We tend to forget that Hamilton was making his case for the Supreme Court in response to anti-federalists who didn't want to see the creation of a separate judicial branch of government at all. They felt, as many others did at the time, that the legislature was the primary branch of government since it was most representative of the will of the people. (That's why it's positioned front and center as Article I in the constitution.) They did not want its power usurped by a bench of unelected judges, and they were fearful that these judges would overturn congressional acts at their discretion. Across the pond, Britain seemed to function just fine with a high court residing in the House of Lords, part of their legislature. Hamilton's task was to assuage opponents concerns about the proposed Supreme Court.

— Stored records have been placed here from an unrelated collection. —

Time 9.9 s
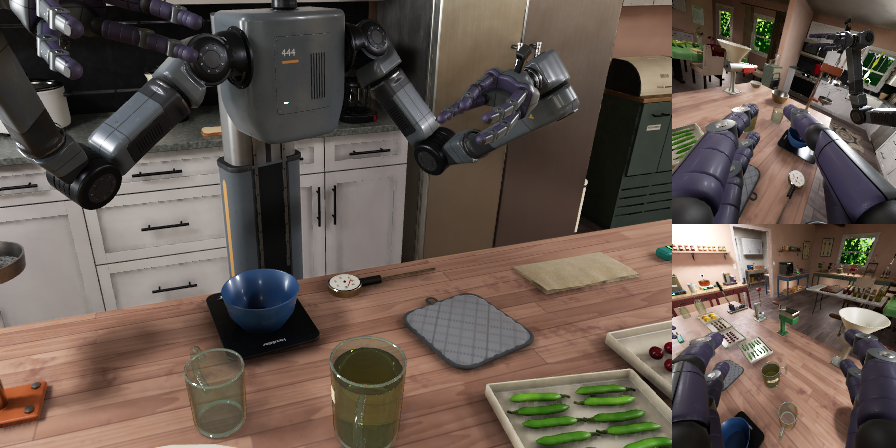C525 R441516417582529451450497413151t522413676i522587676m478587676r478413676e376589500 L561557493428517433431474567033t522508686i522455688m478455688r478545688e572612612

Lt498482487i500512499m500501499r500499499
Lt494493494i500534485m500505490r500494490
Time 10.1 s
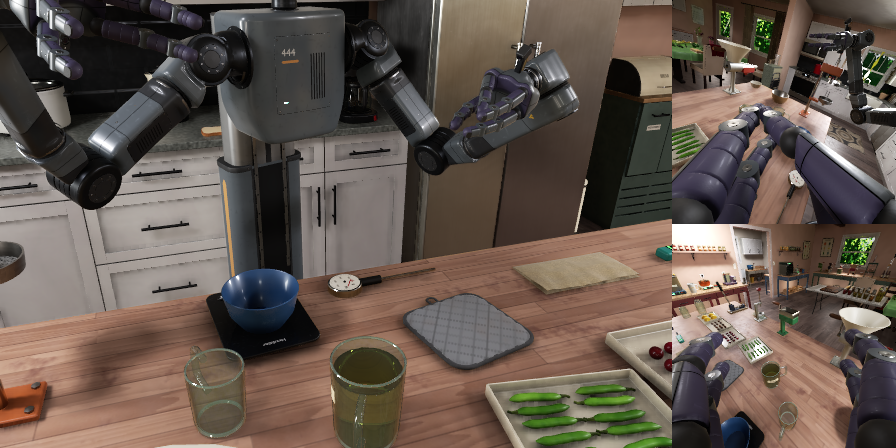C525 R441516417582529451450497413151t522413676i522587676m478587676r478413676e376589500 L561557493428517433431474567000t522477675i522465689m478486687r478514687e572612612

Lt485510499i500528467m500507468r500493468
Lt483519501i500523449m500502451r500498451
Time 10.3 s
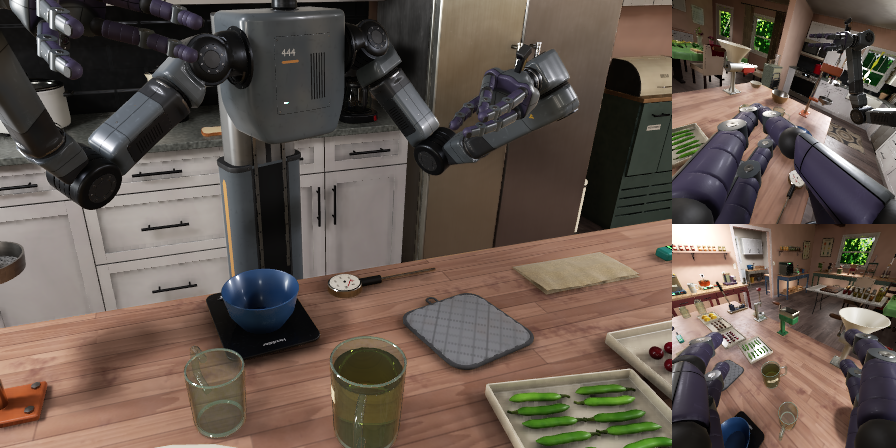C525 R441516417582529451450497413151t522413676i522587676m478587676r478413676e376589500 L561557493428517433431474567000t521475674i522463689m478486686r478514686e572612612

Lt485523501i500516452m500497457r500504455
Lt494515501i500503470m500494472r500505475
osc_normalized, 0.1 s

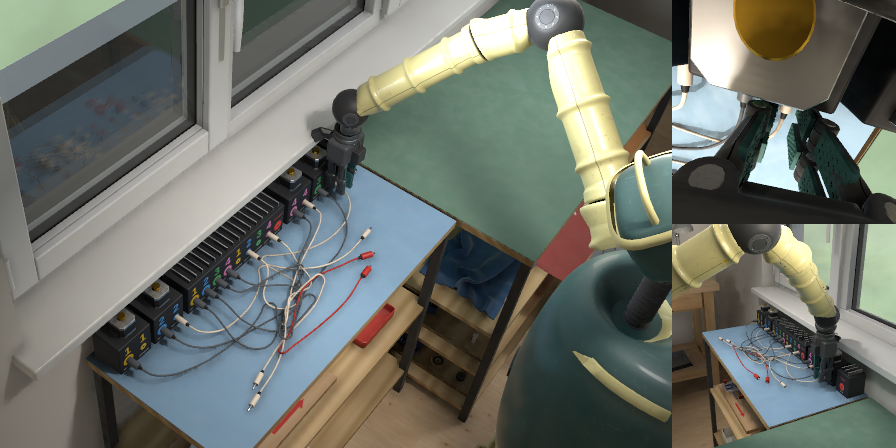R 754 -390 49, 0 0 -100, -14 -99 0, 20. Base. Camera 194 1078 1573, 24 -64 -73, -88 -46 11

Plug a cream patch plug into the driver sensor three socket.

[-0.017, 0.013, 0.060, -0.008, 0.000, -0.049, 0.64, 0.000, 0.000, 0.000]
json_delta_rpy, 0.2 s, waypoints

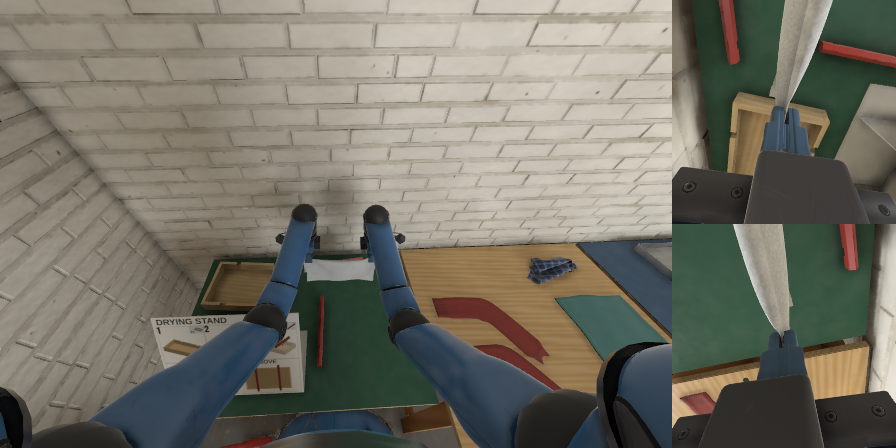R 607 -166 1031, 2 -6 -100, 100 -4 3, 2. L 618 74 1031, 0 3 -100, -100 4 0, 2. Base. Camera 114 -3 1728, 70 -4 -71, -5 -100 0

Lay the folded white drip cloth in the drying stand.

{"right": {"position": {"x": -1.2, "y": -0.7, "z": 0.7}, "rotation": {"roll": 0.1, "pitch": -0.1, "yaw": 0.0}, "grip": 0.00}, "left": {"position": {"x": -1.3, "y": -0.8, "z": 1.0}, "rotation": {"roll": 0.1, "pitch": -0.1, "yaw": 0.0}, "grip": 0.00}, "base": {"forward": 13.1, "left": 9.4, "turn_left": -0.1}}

Needless to say, a lot has changed since Hamilton penned Federalist 81. As far as the Supreme Court goes, it only took a handful of years and Chief Justice John Marshall's opinion in the bedrock case of Marbury v. Madison to establish the doctrine of judicial review and so elevate the court toward the co-equal status it enjoys today. Sadly, in the intervening years, the primacy of the legislative branch - the central feature of government as imagined by the framers - has suffered depredations by the self-aggrandizing imperial presidency that we are stuck with today.

So, even though its currency has risen over the past couple of centuries, the Supreme Court is pretty much saddled with the restrictions of its original jurisdiction. This means that enforcement of congressional subpoenas directed at the administration will have to wind their way through an appeals process that begins in the federal courts. It's possible that these cases will be expedited, but in all likelihood, thanks to the reluctance on the part of the framers to position the judiciary to resolve disputes between Congress and the president, it looks like Donald Trump will be able to run out the clock on matters of accountability that are critical to our democratic form of government. So it goes.